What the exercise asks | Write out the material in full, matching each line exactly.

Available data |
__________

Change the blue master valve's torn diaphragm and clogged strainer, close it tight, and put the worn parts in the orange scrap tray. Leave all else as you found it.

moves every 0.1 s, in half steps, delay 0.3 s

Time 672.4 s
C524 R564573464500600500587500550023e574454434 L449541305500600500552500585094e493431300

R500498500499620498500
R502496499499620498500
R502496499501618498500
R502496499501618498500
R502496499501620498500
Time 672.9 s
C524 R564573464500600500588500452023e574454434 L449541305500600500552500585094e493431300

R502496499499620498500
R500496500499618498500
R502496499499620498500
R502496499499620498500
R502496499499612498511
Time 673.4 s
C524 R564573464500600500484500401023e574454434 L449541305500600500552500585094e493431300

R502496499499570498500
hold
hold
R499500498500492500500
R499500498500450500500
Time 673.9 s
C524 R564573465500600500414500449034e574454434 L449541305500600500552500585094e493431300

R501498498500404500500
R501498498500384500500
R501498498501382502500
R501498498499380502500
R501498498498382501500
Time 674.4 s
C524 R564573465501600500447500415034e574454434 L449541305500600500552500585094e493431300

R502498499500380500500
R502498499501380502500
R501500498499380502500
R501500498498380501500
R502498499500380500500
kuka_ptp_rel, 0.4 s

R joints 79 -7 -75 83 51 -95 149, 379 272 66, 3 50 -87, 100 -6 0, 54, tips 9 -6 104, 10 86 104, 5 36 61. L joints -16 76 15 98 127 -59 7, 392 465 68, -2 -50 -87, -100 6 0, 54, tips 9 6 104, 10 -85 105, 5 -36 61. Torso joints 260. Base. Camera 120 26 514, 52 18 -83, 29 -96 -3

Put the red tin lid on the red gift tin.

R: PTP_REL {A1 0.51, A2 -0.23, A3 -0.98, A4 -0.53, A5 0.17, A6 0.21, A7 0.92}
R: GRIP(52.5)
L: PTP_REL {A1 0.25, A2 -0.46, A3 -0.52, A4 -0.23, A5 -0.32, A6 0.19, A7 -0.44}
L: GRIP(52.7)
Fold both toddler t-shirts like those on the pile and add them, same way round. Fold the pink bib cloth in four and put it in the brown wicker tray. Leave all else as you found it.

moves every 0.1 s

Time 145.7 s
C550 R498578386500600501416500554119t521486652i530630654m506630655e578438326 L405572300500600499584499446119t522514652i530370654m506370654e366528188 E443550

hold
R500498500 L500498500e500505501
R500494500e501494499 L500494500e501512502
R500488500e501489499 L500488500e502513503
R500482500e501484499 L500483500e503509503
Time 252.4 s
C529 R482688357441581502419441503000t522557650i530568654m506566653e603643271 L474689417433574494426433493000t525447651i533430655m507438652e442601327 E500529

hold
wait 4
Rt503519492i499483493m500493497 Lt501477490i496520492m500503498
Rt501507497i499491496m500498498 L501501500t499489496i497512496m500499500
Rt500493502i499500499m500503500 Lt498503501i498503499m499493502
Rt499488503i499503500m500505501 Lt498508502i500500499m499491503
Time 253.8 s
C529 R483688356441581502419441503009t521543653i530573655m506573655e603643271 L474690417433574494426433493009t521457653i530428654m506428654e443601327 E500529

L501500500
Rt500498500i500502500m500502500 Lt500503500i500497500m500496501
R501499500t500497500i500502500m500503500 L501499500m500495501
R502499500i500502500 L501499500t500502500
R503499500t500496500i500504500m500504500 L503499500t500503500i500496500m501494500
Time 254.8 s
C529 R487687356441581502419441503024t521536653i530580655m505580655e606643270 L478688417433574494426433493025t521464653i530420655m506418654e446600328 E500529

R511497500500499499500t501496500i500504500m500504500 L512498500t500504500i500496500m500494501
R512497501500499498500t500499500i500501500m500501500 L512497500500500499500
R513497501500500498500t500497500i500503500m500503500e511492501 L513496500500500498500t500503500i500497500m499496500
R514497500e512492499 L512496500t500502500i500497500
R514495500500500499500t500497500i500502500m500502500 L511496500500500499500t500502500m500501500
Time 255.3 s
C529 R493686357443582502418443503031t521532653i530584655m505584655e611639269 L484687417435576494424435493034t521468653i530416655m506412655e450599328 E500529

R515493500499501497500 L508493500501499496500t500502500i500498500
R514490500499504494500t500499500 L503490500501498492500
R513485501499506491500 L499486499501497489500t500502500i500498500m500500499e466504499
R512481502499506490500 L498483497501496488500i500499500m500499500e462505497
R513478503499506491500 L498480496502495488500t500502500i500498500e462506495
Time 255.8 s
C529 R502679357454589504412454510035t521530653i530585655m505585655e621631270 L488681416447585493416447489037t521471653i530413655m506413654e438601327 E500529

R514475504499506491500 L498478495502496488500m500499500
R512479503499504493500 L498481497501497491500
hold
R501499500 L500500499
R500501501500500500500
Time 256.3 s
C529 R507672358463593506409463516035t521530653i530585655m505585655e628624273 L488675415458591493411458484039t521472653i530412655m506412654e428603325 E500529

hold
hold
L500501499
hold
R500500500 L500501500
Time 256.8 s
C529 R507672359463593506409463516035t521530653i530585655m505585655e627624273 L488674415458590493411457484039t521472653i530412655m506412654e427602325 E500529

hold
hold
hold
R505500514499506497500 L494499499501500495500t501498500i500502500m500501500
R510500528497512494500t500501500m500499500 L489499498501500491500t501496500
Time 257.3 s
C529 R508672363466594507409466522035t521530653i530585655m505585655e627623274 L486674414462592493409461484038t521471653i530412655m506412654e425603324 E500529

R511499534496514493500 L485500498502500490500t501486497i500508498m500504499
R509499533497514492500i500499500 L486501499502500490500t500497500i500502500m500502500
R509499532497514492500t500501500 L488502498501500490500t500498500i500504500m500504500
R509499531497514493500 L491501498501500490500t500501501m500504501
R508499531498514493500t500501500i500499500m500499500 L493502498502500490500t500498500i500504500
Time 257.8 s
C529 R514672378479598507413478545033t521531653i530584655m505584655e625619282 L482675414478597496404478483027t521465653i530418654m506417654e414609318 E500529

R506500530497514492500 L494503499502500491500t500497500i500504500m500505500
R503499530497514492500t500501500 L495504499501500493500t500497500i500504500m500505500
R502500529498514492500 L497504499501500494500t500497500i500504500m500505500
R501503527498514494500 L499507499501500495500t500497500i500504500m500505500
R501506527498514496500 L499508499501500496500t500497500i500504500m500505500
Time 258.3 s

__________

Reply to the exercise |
Change the blue master valve's torn diaphragm and clogged strainer, close it tight, and put the worn parts in the orange scrap tray. Leave all else as you found it.

moves every 0.1 s, in half steps, delay 0.3 s

Time 672.4 s
C524 R564573464500600500587500550023e574454434 L449541305500600500552500585094e493431300

R500498500499620498500
R502496499499620498500
R502496499501618498500
R502496499501618498500
R502496499501620498500
Time 672.9 s
C524 R564573464500600500588500452023e574454434 L449541305500600500552500585094e493431300

R502496499499620498500
R500496500499618498500
R502496499499620498500
R502496499499620498500
R502496499499612498511
Time 673.4 s
C524 R564573464500600500484500401023e574454434 L449541305500600500552500585094e493431300

R502496499499570498500
hold
hold
R499500498500492500500
R499500498500450500500
Time 673.9 s
C524 R564573465500600500414500449034e574454434 L449541305500600500552500585094e493431300

R501498498500404500500
R501498498500384500500
R501498498501382502500
R501498498499380502500
R501498498498382501500
Time 674.4 s
C524 R564573465501600500447500415034e574454434 L449541305500600500552500585094e493431300

R502498499500380500500
R502498499501380502500
R501500498499380502500
R501500498498380501500
R502498499500380500500
kuka_ptp_rel, 0.4 s

R joints 79 -7 -75 83 51 -95 149, 379 272 66, 3 50 -87, 100 -6 0, 54, tips 9 -6 104, 10 86 104, 5 36 61. L joints -16 76 15 98 127 -59 7, 392 465 68, -2 -50 -87, -100 6 0, 54, tips 9 6 104, 10 -85 105, 5 -36 61. Torso joints 260. Base. Camera 120 26 514, 52 18 -83, 29 -96 -3

Put the red tin lid on the red gift tin.

R: PTP_REL {A1 0.51, A2 -0.23, A3 -0.98, A4 -0.53, A5 0.17, A6 0.21, A7 0.92}
R: GRIP(52.5)
L: PTP_REL {A1 0.25, A2 -0.46, A3 -0.52, A4 -0.23, A5 -0.32, A6 0.19, A7 -0.44}
L: GRIP(52.7)
Fold both toddler t-shirts like those on the pile and add them, same way round. Fold the pink bib cloth in four and put it in the brown wicker tray. Leave all else as you found it.

moves every 0.1 s

Time 145.7 s
C550 R498578386500600501416500554119t521486652i530630654m506630655e578438326 L405572300500600499584499446119t522514652i530370654m506370654e366528188 E443550

hold
R500498500 L500498500e500505501
R500494500e501494499 L500494500e501512502
R500488500e501489499 L500488500e502513503
R500482500e501484499 L500483500e503509503
Time 252.4 s
C529 R482688357441581502419441503000t522557650i530568654m506566653e603643271 L474689417433574494426433493000t525447651i533430655m507438652e442601327 E500529

hold
wait 4
Rt503519492i499483493m500493497 Lt501477490i496520492m500503498
Rt501507497i499491496m500498498 L501501500t499489496i497512496m500499500
Rt500493502i499500499m500503500 Lt498503501i498503499m499493502
Rt499488503i499503500m500505501 Lt498508502i500500499m499491503
Time 253.8 s
C529 R483688356441581502419441503009t521543653i530573655m506573655e603643271 L474690417433574494426433493009t521457653i530428654m506428654e443601327 E500529

L501500500
Rt500498500i500502500m500502500 Lt500503500i500497500m500496501
R501499500t500497500i500502500m500503500 L501499500m500495501
R502499500i500502500 L501499500t500502500
R503499500t500496500i500504500m500504500 L503499500t500503500i500496500m501494500
Time 254.8 s
C529 R487687356441581502419441503024t521536653i530580655m505580655e606643270 L478688417433574494426433493025t521464653i530420655m506418654e446600328 E500529

R511497500500499499500t501496500i500504500m500504500 L512498500t500504500i500496500m500494501
R512497501500499498500t500499500i500501500m500501500 L512497500500500499500
R513497501500500498500t500497500i500503500m500503500e511492501 L513496500500500498500t500503500i500497500m499496500
R514497500e512492499 L512496500t500502500i500497500
R514495500500500499500t500497500i500502500m500502500 L511496500500500499500t500502500m500501500
Time 255.3 s
C529 R493686357443582502418443503031t521532653i530584655m505584655e611639269 L484687417435576494424435493034t521468653i530416655m506412655e450599328 E500529

R515493500499501497500 L508493500501499496500t500502500i500498500
R514490500499504494500t500499500 L503490500501498492500
R513485501499506491500 L499486499501497489500t500502500i500498500m500500499e466504499
R512481502499506490500 L498483497501496488500i500499500m500499500e462505497
R513478503499506491500 L498480496502495488500t500502500i500498500e462506495
Time 255.8 s
C529 R502679357454589504412454510035t521530653i530585655m505585655e621631270 L488681416447585493416447489037t521471653i530413655m506413654e438601327 E500529

R514475504499506491500 L498478495502496488500m500499500
R512479503499504493500 L498481497501497491500
hold
R501499500 L500500499
R500501501500500500500
Time 256.3 s
C529 R507672358463593506409463516035t521530653i530585655m505585655e628624273 L488675415458591493411458484039t521472653i530412655m506412654e428603325 E500529

hold
hold
L500501499
hold
R500500500 L500501500
Time 256.8 s
C529 R507672359463593506409463516035t521530653i530585655m505585655e627624273 L488674415458590493411457484039t521472653i530412655m506412654e427602325 E500529

hold
hold
hold
R505500514499506497500 L494499499501500495500t501498500i500502500m500501500
R510500528497512494500t500501500m500499500 L489499498501500491500t501496500
Time 257.3 s
C529 R508672363466594507409466522035t521530653i530585655m505585655e627623274 L486674414462592493409461484038t521471653i530412655m506412654e425603324 E500529

R511499534496514493500 L485500498502500490500t501486497i500508498m500504499
R509499533497514492500i500499500 L486501499502500490500t500497500i500502500m500502500
R509499532497514492500t500501500 L488502498501500490500t500498500i500504500m500504500
R509499531497514493500 L491501498501500490500t500501501m500504501
R508499531498514493500t500501500i500499500m500499500 L493502498502500490500t500498500i500504500
Time 257.8 s
C529 R514672378479598507413478545033t521531653i530584655m505584655e625619282 L482675414478597496404478483027t521465653i530418654m506417654e414609318 E500529

R506500530497514492500 L494503499502500491500t500497500i500504500m500505500
R503499530497514492500t500501500 L495504499501500493500t500497500i500504500m500505500
R502500529498514492500 L497504499501500494500t500497500i500504500m500505500
R501503527498514494500 L499507499501500495500t500497500i500504500m500505500
R501506527498514496500 L499508499501500496500t500497500i500504500m500505500
Time 258.3 s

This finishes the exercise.